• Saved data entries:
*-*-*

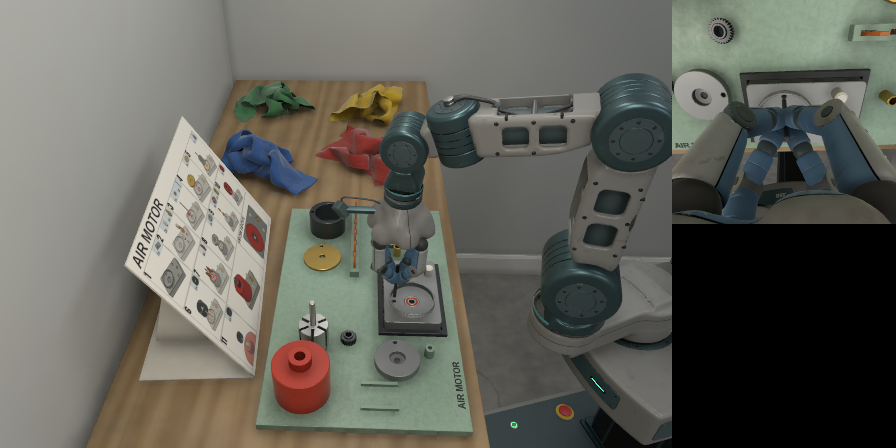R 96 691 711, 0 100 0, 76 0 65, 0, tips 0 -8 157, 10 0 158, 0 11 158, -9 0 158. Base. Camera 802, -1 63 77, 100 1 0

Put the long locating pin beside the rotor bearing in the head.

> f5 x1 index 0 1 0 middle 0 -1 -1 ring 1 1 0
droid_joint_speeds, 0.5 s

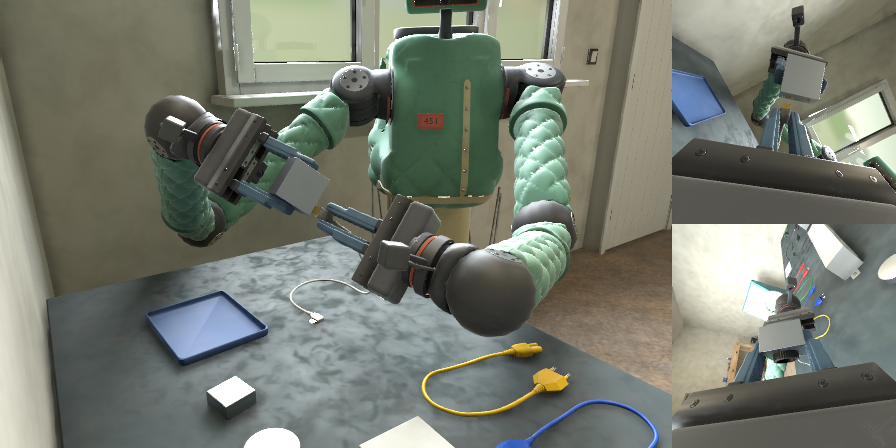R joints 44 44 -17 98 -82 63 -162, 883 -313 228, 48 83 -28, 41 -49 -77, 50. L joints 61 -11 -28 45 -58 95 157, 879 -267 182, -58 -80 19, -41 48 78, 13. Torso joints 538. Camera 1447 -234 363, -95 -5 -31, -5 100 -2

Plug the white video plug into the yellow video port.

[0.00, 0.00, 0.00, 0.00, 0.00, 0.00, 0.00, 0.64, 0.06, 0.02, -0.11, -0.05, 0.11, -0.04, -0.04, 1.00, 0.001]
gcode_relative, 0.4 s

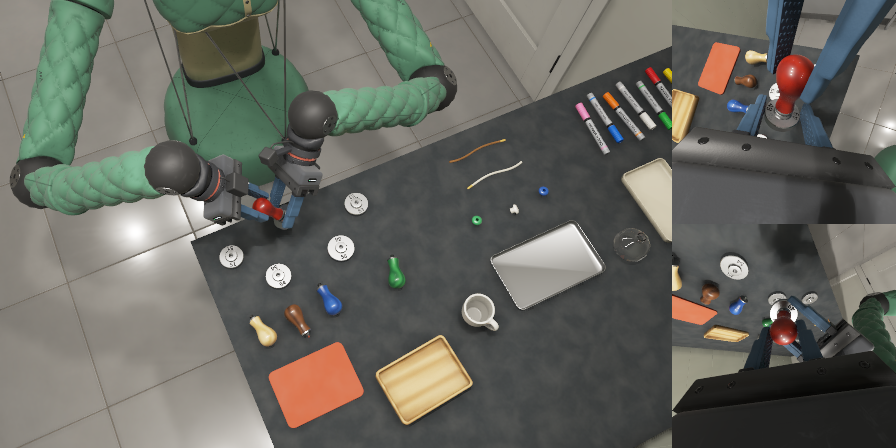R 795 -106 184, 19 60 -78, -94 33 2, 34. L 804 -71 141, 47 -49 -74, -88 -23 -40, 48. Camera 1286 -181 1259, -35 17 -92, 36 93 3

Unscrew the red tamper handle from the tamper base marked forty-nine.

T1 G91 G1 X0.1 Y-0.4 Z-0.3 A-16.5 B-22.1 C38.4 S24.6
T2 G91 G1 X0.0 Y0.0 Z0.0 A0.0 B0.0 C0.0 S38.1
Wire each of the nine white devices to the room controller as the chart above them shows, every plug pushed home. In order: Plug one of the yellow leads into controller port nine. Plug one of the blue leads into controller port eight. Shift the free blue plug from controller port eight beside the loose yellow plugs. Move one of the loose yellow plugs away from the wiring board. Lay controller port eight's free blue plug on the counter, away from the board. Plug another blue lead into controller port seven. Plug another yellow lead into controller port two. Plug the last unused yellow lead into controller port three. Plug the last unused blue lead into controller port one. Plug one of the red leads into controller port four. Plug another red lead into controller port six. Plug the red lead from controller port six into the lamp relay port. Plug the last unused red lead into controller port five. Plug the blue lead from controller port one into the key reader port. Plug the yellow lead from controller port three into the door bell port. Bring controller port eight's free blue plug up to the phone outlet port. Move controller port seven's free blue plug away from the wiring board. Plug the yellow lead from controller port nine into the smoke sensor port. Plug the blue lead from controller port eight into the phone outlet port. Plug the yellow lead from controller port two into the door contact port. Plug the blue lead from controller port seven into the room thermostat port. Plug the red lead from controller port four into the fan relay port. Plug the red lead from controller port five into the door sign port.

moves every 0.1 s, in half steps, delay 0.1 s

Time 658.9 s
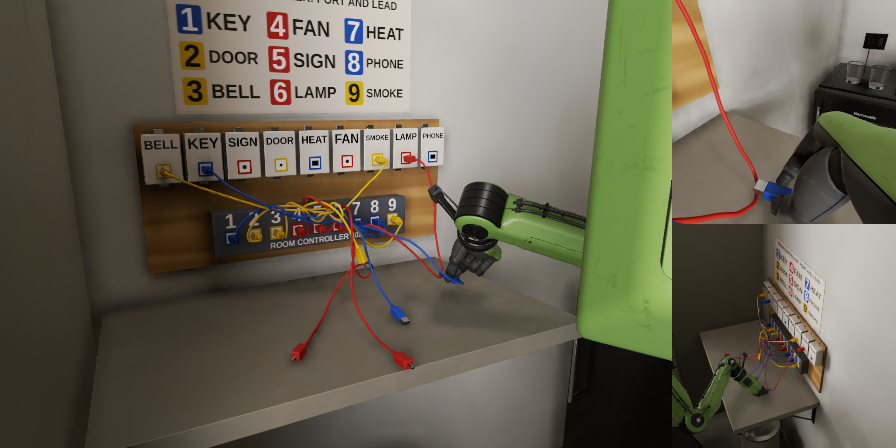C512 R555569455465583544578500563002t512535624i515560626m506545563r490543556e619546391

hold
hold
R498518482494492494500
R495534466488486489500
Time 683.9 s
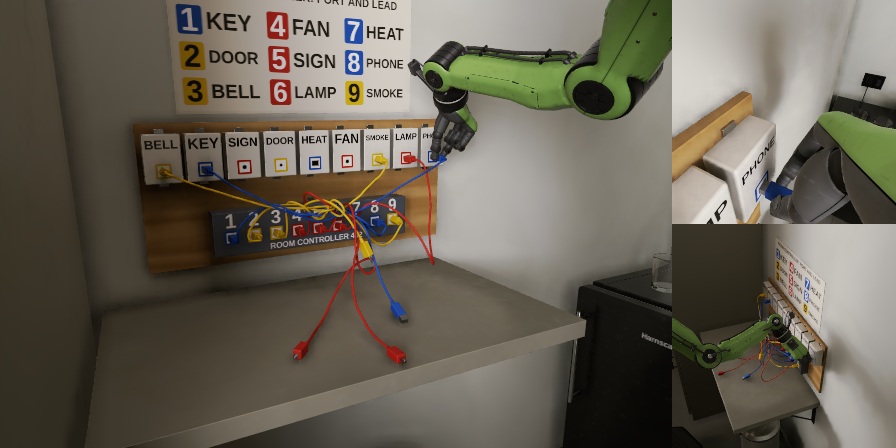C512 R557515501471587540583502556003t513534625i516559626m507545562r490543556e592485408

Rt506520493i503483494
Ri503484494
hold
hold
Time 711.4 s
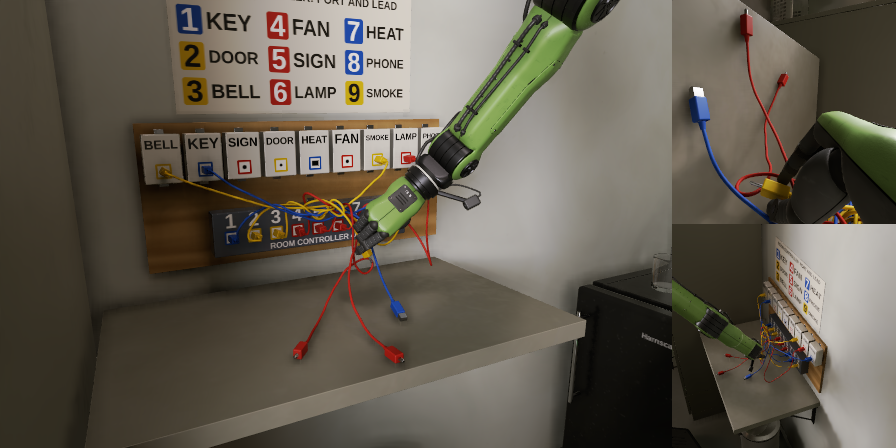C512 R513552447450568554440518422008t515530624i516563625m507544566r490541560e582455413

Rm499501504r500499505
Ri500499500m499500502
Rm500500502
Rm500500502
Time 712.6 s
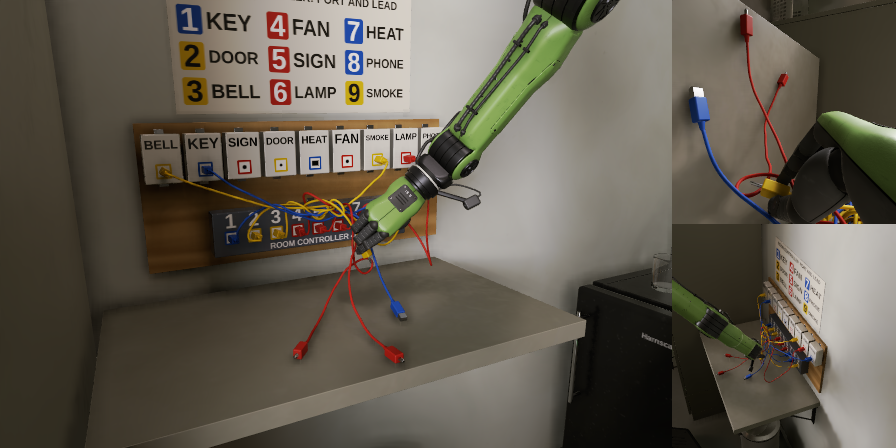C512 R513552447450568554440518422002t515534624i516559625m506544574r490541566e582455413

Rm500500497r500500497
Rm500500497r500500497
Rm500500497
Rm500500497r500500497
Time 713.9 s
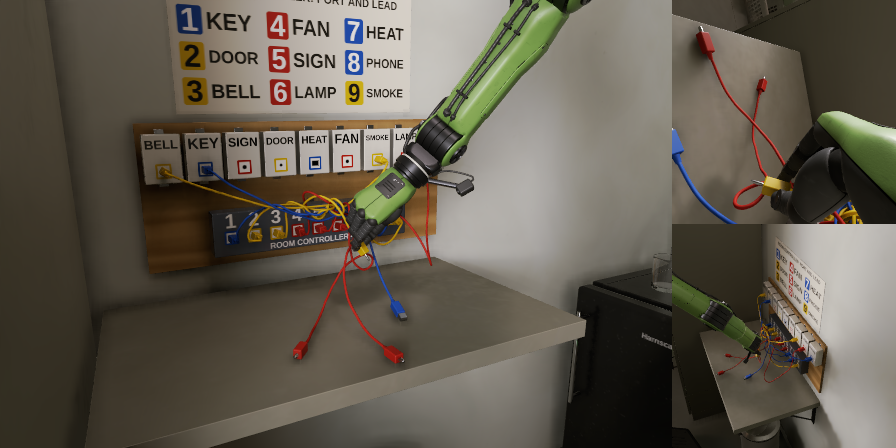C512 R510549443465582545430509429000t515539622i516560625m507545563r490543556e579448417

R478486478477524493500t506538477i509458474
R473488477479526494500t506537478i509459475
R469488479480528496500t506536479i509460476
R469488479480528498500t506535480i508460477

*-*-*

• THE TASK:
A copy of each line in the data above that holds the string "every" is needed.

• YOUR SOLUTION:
Wire each of the nine white devices to the room controller as the chart above them shows, every plug pushed home. In order: Plug one of the yellow leads into controller port nine. Plug one of the blue leads into controller port eight. Shift the free blue plug from controller port eight beside the loose yellow plugs. Move one of the loose yellow plugs away from the wiring board. Lay controller port eight's free blue plug on the counter, away from the board. Plug another blue lead into controller port seven. Plug another yellow lead into controller port two. Plug the last unused yellow lead into controller port three. Plug the last unused blue lead into controller port one. Plug one of the red leads into controller port four. Plug another red lead into controller port six. Plug the red lead from controller port six into the lamp relay port. Plug the last unused red lead into controller port five. Plug the blue lead from controller port one into the key reader port. Plug the yellow lead from controller port three into the door bell port. Bring controller port eight's free blue plug up to the phone outlet port. Move controller port seven's free blue plug away from the wiring board. Plug the yellow lead from controller port nine into the smoke sensor port. Plug the blue lead from controller port eight into the phone outlet port. Plug the yellow lead from controller port two into the door contact port. Plug the blue lead from controller port seven into the room thermostat port. Plug the red lead from controller port four into the fan relay port. Plug the red lead from controller port five into the door sign port.
moves every 0.1 s, in half steps, delay 0.1 s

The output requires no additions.